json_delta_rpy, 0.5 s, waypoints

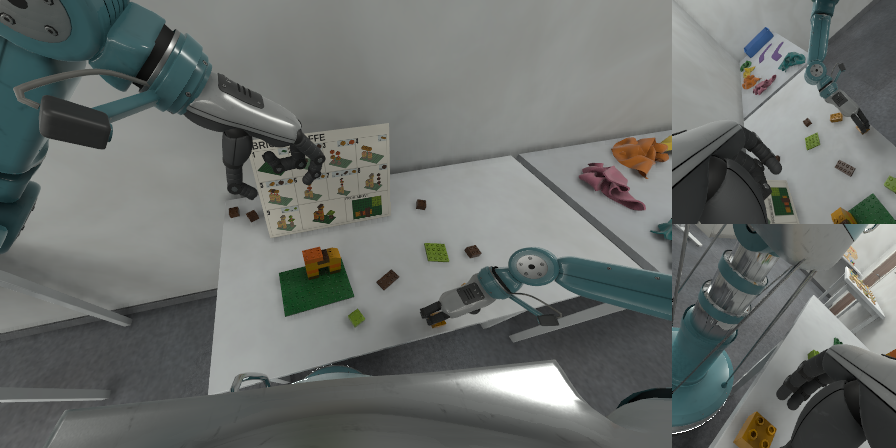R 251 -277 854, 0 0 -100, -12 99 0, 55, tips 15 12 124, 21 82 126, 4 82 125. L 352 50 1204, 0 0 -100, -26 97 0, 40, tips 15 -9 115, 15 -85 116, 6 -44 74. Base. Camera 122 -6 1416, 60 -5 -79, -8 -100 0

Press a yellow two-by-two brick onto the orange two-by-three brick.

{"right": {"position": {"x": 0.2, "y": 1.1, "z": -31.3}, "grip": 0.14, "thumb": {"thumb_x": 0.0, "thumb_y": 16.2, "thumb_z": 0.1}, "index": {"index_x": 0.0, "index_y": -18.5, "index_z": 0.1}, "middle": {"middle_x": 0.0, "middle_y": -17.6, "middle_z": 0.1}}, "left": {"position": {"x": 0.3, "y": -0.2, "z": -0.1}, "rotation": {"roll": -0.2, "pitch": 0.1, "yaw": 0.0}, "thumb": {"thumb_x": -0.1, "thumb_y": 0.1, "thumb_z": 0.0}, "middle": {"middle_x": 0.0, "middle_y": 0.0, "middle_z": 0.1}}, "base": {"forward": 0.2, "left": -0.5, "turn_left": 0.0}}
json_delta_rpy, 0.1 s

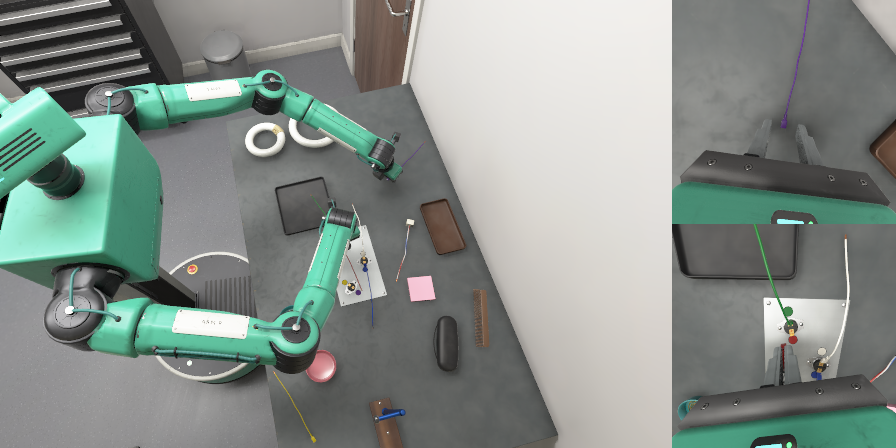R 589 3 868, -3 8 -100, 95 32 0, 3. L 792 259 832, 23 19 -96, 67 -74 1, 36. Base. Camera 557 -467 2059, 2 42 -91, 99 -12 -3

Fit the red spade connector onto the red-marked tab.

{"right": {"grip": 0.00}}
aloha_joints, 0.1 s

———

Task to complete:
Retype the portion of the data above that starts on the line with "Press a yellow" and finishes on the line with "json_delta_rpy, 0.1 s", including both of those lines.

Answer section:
Press a yellow two-by-two brick onto the orange two-by-three brick.

{"right": {"position": {"x": 0.2, "y": 1.1, "z": -31.3}, "grip": 0.14, "thumb": {"thumb_x": 0.0, "thumb_y": 16.2, "thumb_z": 0.1}, "index": {"index_x": 0.0, "index_y": -18.5, "index_z": 0.1}, "middle": {"middle_x": 0.0, "middle_y": -17.6, "middle_z": 0.1}}, "left": {"position": {"x": 0.3, "y": -0.2, "z": -0.1}, "rotation": {"roll": -0.2, "pitch": 0.1, "yaw": 0.0}, "thumb": {"thumb_x": -0.1, "thumb_y": 0.1, "thumb_z": 0.0}, "middle": {"middle_x": 0.0, "middle_y": 0.0, "middle_z": 0.1}}, "base": {"forward": 0.2, "left": -0.5, "turn_left": 0.0}}
json_delta_rpy, 0.1 s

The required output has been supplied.